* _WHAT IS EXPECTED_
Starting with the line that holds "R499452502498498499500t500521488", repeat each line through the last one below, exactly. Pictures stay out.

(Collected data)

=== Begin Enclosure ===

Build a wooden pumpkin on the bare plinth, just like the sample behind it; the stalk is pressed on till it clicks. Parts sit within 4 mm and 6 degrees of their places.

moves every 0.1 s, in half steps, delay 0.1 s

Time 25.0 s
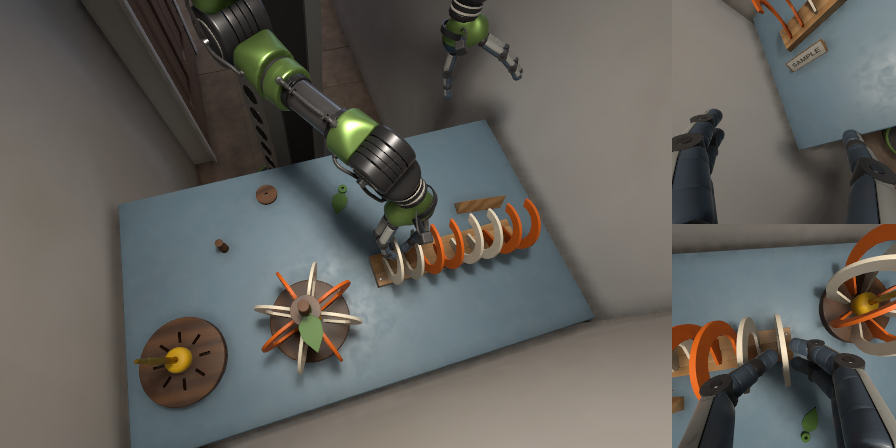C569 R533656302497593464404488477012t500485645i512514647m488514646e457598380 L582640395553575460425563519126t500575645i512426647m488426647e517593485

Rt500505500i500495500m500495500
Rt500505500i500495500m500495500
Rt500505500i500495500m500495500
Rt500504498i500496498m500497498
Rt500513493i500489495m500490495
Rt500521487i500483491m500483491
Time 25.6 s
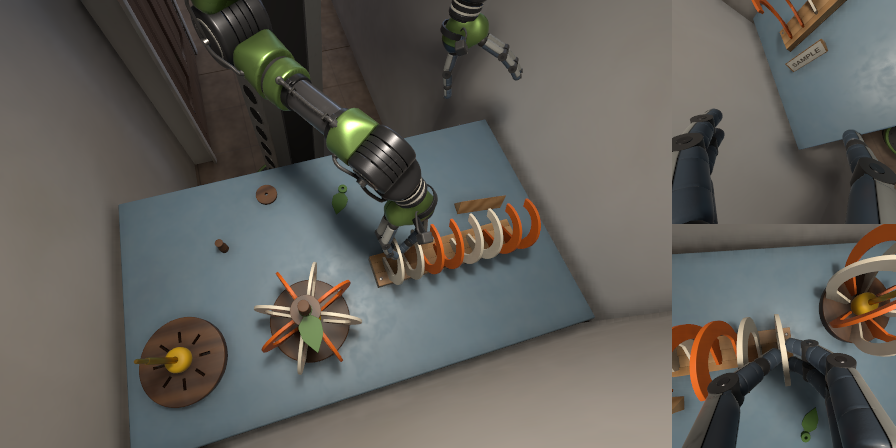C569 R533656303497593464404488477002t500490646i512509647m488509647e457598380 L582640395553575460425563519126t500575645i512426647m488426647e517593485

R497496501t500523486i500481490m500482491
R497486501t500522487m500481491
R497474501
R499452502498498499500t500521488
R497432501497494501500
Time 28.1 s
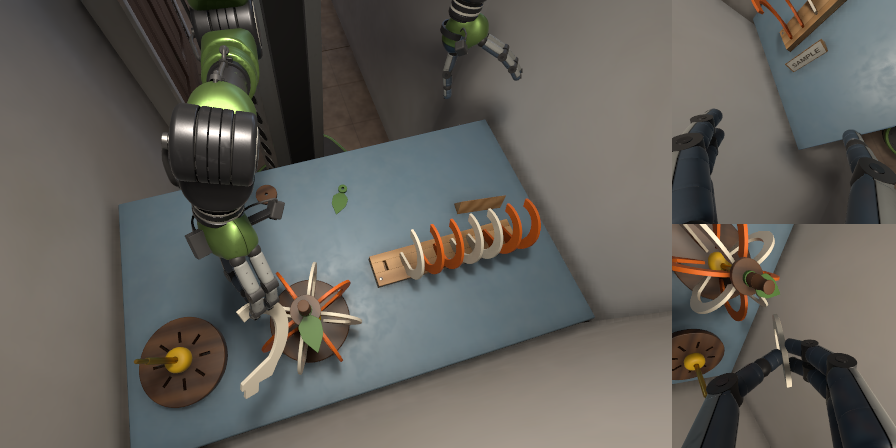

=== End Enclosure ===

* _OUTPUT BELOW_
R499452502498498499500t500521488
R497432501497494501500
Time 28.1 s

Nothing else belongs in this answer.